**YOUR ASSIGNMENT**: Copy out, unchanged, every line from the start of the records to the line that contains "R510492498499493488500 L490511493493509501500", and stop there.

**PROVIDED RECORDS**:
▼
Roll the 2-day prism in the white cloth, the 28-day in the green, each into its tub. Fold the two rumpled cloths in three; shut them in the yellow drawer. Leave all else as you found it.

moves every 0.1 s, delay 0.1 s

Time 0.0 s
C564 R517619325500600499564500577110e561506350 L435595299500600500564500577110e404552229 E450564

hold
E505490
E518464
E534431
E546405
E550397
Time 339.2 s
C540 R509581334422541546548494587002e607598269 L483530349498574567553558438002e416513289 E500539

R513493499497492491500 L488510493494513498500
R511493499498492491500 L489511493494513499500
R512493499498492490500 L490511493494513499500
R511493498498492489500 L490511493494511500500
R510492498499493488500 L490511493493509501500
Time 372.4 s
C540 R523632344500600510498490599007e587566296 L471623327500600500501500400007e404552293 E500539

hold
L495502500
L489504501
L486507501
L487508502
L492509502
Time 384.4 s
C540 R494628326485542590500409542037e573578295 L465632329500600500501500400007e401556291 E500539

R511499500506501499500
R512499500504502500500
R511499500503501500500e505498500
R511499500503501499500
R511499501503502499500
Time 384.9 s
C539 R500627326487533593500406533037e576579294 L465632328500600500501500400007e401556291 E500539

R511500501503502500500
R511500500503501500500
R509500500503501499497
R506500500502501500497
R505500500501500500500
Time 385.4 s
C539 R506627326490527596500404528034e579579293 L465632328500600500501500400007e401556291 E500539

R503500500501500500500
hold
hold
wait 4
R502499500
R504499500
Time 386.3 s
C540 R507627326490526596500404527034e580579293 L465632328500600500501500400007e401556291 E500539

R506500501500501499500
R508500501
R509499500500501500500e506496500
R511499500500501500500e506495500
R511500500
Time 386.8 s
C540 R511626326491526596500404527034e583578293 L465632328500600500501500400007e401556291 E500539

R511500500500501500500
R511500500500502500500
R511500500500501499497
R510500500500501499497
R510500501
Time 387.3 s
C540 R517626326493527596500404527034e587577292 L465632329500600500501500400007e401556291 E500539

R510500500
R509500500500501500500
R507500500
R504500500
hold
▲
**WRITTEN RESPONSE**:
Roll the 2-day prism in the white cloth, the 28-day in the green, each into its tub. Fold the two rumpled cloths in three; shut them in the yellow drawer. Leave all else as you found it.

moves every 0.1 s, delay 0.1 s

Time 0.0 s
C564 R517619325500600499564500577110e561506350 L435595299500600500564500577110e404552229 E450564

hold
E505490
E518464
E534431
E546405
E550397
Time 339.2 s
C540 R509581334422541546548494587002e607598269 L483530349498574567553558438002e416513289 E500539

R513493499497492491500 L488510493494513498500
R511493499498492491500 L489511493494513499500
R512493499498492490500 L490511493494513499500
R511493498498492489500 L490511493494511500500
R510492498499493488500 L490511493493509501500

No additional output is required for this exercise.